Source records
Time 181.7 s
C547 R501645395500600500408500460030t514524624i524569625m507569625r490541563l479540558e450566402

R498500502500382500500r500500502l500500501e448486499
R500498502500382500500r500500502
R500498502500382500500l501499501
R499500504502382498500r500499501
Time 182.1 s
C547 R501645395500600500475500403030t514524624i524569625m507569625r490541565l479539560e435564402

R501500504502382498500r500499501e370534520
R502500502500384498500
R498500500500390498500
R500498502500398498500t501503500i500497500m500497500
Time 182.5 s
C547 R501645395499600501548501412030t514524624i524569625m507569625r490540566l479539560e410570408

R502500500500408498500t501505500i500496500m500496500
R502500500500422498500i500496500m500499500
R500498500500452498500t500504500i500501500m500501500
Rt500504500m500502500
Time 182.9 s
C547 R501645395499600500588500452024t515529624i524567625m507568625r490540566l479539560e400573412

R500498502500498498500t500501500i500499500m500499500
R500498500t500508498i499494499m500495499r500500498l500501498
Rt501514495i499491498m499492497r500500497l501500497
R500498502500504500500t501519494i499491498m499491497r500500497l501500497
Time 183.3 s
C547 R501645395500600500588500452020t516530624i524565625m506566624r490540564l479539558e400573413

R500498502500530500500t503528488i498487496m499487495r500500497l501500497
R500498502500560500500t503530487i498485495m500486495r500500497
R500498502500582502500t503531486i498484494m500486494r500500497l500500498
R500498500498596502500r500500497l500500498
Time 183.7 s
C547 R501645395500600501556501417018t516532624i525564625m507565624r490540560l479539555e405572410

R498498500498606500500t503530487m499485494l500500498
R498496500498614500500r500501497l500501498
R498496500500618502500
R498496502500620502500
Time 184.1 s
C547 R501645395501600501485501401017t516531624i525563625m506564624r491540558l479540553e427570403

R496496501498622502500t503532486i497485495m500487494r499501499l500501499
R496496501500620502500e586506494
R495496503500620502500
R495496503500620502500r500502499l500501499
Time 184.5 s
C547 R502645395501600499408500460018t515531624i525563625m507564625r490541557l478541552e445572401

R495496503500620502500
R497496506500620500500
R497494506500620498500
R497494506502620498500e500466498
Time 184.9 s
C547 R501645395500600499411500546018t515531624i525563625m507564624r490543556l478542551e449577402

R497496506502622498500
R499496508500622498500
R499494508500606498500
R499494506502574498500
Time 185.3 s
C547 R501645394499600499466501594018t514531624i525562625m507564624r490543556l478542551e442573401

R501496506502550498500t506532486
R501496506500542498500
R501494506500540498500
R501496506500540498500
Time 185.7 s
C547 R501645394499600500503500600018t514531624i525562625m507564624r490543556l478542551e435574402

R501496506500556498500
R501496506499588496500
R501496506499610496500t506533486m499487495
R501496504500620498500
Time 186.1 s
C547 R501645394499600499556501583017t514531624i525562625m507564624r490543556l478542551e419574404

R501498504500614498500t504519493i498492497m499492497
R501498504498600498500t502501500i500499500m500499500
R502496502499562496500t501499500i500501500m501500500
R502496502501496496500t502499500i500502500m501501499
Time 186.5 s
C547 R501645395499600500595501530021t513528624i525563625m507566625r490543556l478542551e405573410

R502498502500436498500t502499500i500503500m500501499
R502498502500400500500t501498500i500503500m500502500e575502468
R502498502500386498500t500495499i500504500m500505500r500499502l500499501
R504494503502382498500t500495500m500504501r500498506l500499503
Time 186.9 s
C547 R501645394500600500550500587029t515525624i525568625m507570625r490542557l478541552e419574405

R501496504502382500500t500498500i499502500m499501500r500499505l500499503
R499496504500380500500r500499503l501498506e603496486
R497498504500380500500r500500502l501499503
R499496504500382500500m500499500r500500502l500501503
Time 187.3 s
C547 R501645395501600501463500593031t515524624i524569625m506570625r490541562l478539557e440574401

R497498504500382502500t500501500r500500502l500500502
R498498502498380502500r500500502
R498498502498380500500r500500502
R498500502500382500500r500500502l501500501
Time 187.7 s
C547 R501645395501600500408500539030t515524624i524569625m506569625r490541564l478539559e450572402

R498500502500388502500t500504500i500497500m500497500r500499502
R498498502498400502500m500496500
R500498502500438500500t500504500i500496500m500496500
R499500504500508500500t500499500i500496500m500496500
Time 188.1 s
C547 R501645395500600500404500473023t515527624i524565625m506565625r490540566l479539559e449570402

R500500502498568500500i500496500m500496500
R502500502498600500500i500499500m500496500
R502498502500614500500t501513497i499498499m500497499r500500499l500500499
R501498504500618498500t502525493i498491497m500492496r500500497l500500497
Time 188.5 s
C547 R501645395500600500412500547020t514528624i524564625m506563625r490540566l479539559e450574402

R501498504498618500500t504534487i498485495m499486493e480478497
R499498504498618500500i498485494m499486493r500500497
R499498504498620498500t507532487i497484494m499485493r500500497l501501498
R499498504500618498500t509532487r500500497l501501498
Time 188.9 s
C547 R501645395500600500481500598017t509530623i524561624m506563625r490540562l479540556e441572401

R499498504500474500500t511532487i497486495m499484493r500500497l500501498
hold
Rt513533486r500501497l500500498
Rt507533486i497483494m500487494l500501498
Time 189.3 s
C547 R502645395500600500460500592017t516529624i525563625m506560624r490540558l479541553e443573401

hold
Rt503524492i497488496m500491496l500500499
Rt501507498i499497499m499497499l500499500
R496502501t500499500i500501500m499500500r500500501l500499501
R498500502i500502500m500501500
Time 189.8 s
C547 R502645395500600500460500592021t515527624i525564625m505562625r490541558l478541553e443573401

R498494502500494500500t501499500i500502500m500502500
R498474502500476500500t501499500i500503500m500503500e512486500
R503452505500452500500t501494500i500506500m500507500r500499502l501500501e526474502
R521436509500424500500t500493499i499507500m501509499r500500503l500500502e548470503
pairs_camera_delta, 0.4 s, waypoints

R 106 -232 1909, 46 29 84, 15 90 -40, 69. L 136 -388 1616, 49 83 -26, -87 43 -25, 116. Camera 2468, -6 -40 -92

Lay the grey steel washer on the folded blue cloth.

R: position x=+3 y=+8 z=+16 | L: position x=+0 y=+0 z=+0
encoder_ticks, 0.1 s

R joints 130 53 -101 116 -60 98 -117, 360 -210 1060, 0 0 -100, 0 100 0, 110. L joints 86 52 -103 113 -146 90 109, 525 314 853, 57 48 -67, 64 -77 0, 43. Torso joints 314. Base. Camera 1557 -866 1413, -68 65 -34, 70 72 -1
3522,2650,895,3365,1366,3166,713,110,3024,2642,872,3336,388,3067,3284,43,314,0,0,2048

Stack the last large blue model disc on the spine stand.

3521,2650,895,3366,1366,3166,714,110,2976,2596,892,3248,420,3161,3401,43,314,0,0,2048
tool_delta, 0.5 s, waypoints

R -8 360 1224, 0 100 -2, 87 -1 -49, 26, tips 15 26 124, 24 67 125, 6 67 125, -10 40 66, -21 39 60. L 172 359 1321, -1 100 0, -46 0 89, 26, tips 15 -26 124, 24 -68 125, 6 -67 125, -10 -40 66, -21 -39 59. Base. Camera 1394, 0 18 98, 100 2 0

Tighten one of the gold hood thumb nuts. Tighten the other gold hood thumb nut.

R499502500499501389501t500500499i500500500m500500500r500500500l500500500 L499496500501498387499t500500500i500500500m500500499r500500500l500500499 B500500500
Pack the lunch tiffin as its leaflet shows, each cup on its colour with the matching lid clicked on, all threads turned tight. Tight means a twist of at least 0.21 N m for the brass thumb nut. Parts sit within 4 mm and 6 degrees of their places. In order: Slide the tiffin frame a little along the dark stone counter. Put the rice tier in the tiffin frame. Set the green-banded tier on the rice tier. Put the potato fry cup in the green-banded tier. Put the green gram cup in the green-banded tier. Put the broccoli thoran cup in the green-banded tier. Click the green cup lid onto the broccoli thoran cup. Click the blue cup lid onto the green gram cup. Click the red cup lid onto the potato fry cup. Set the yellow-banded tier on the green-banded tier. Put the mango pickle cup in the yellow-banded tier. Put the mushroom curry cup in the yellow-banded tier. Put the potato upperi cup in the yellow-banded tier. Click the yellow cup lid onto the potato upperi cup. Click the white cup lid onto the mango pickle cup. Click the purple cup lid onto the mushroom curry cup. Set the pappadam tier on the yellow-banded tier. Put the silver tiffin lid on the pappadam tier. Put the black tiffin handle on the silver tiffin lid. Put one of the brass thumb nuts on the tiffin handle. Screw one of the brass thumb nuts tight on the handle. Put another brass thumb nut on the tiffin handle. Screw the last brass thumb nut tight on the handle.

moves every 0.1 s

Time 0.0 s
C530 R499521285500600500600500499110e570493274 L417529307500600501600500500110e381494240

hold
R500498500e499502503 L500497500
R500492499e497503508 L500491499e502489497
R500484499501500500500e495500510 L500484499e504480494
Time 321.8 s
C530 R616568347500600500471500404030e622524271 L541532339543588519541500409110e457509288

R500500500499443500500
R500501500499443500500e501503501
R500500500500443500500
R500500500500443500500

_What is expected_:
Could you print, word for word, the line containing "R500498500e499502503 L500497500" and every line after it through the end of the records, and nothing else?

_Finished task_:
R500498500e499502503 L500497500
R500492499e497503508 L500491499e502489497
R500484499501500500500e495500510 L500484499e504480494
Time 321.8 s
C530 R616568347500600500471500404030e622524271 L541532339543588519541500409110e457509288

R500500500499443500500
R500501500499443500500e501503501
R500500500500443500500
R500500500500443500500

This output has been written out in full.